Esta obra faz parte da "COLEÇÃO PARTILHADA" do artista.
Fotografia impressa em papel couché fine art com granulação. Fotografada em Seignosse - lagoa branca, França. Primavera de 2026
A fotografia será enviada enrolada, não está em moldura, e nela será anexado um certificado de autenticidade, preenchido e assinado pela artista. Obra numerada, assinada à mão, frente e verso. Impressão digigrafia fine art pigmentada de altíssima qualidade.
Agathe Toman é reconhecida pela Sotheby’s desde 2021.

Biografia da artista :
Nascida em 1989, de origens francesa, austríaca e tcheca, Agathe Toman é uma artista multidisciplinar francesa cuja habilidade se estende da pintura à poesia, passando pela escultura, desenho e fotografia. Após estudos na prestigiosa escola da Chambre Syndicale de la Couture Parisienne e anos atuando como stylist em maisons de haute couture francesas em Paris, há 9 anos, Agathe sentiu a necessidade de se concentrar exclusivamente em sua criação artística.
Estabelecida hoje nas Landes há treze anos, Agathe afirma-se como uma figura ascendente da cena artística contemporânea, apreciada tanto nacional quanto internacionalmente.
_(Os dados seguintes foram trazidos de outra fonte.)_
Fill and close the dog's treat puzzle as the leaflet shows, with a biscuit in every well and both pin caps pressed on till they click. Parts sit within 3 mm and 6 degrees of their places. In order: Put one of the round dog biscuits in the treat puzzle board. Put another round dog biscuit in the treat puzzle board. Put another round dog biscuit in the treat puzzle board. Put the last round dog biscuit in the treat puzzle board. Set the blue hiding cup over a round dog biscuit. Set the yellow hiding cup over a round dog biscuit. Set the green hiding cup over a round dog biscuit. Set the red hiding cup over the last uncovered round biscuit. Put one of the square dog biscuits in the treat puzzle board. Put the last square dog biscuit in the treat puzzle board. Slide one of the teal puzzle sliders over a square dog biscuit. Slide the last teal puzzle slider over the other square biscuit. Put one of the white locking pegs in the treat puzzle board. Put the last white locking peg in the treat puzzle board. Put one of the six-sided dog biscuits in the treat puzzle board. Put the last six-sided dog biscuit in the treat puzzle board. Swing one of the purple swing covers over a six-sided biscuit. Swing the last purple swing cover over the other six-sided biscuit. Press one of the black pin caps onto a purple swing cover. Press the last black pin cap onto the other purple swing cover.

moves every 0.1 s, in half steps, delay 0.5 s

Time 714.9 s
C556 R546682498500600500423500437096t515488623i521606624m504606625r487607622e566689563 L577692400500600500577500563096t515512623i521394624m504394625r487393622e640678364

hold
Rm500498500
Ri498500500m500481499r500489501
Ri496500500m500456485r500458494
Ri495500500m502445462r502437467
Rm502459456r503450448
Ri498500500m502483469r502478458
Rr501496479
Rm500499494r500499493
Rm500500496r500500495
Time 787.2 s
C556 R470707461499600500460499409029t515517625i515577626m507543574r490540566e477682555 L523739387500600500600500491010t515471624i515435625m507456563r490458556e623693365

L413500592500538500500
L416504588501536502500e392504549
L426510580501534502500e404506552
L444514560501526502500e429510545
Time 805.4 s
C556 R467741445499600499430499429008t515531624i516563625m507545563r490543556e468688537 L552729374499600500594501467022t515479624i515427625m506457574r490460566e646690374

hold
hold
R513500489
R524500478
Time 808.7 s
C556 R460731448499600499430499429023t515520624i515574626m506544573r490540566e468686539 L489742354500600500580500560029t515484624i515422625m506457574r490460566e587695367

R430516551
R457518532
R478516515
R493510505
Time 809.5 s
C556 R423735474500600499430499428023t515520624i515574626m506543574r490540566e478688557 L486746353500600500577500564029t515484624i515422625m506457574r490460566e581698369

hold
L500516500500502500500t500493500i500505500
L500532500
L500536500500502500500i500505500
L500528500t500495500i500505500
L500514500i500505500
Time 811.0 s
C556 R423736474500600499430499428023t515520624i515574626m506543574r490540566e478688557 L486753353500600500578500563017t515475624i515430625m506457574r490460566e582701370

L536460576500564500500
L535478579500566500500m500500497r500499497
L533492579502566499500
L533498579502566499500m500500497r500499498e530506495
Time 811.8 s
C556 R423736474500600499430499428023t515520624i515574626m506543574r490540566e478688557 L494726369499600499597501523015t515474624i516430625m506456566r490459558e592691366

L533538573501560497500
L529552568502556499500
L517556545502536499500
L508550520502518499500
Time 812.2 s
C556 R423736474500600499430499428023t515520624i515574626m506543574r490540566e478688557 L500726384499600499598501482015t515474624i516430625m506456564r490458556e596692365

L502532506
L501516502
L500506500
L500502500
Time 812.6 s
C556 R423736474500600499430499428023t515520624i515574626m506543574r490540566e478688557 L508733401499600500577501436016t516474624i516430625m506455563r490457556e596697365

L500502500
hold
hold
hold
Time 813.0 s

Cotada pela Sotheby’s desde 2021, suas obras foram leiloadas em três ocasiões, atestando sua ascensão rápida e sua aceitação nos círculos de arte prestigiosos. Suas contribuições notáveis para diversos salões, especialmente a Art Paris, renderam a ela um imenso sucesso, consolidando sua presença em inúmeras coleções privadas ao redor do mundo.

A paleta de Agathe privilegia nuances profundas de preto e azul, um cromatismo discreto em movimento. Suas pinturas utilizam pigmentos puros, tintas, óleo e acrílicos com uma intensidade avassaladora, que tendem a reatar laços com coisas ocultas, levando o espectador para além do visível. A tela exercita um poder, oferecendo o eco às próprias experiências.

Seus desenhos, realizados com caneta Bic, carregam uma força de atração perturbadora.
As fotografias de Agathe perturbam por suas abstrações caleidoscópicas, elas nos inundam com sensações calmas, reminiscência de uma perfeita inércia, que estava no nosso começo.
Centenas de suas poesias instrumentam seu universo com um lirismo característico de sua obra. Um primeiro volume intitulado « You will have to learn to smile again », chega às pranches de inverno de 2024.

Para além de sua prática artística, Agathe também está profundamente envolvida no estudo da psicanálise em análise transactional, que ela vem desenvolvendo há quatro anos em Paris. Essa exploração enriquece seu processo conceitual, permitindo-lhe incorporar dimensões psicológicas muito profundas à sua arte, que se impregna de espessuras novas.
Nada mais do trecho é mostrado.